All the books that I read as a child tend to blur into one – that is, I don’t remember them on a timeline, or anything like that. I can name some early novels, but almost certainly not the first one…
…although if there ever was a first, it was probably in the region of Five on a Treasure Island, the first book in Enid Blyton’s seemingly interminable Famous Five series. For those of you who’ve never encountered this classic British institution, the Famous Five were a gang of four children and a dog who went round solving crimes and generally Having Adventures. Words like “plucky” and “jolly” (as in “jolly good” or “jolly lucky”) get tossed around a lot, often in conjunction with exclamation marks. The words “good clean fun” spring to mind.
They were actually given to me as presents by the Grandparents: every time I visited them I would be given a lovely centenary-edition, hardback copy of a new Famous Five book. I can’t remember what exactly I thought about them, but it must have been fairly good since I distinctly remember trying to buy one for myself and being told not to because of the Grandparents. (This conversation may have ended in a tantrum.)

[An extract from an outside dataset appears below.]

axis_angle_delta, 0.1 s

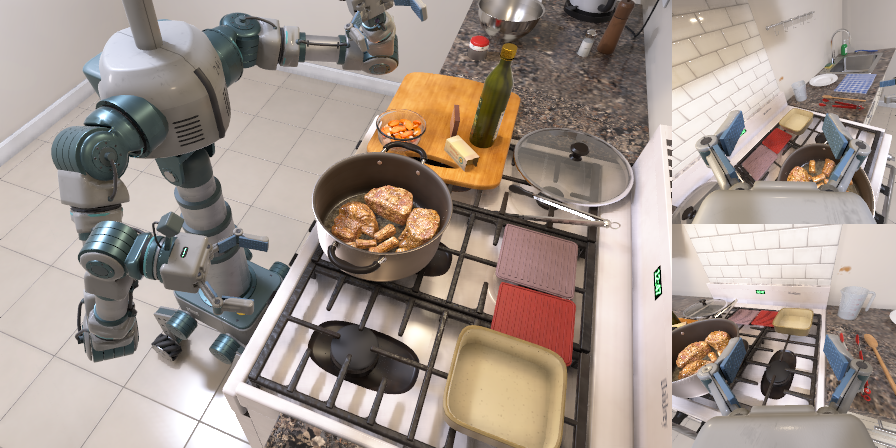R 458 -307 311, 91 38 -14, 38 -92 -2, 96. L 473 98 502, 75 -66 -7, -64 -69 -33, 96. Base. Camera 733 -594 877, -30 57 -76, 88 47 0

Wikipedia, the Fount of All Knowledge, tells me that there are 21 books in the Famous Five series, and I’m not sure I believe it. There always seemed to be about a million (all, incidentally, the same, because you don’t care that much about character development when you’re six). I know I read at least fifteen, and possibly eighteen, and still never got to the end. But I do still have those books. Every one. So someone, somewhere, must have done something right.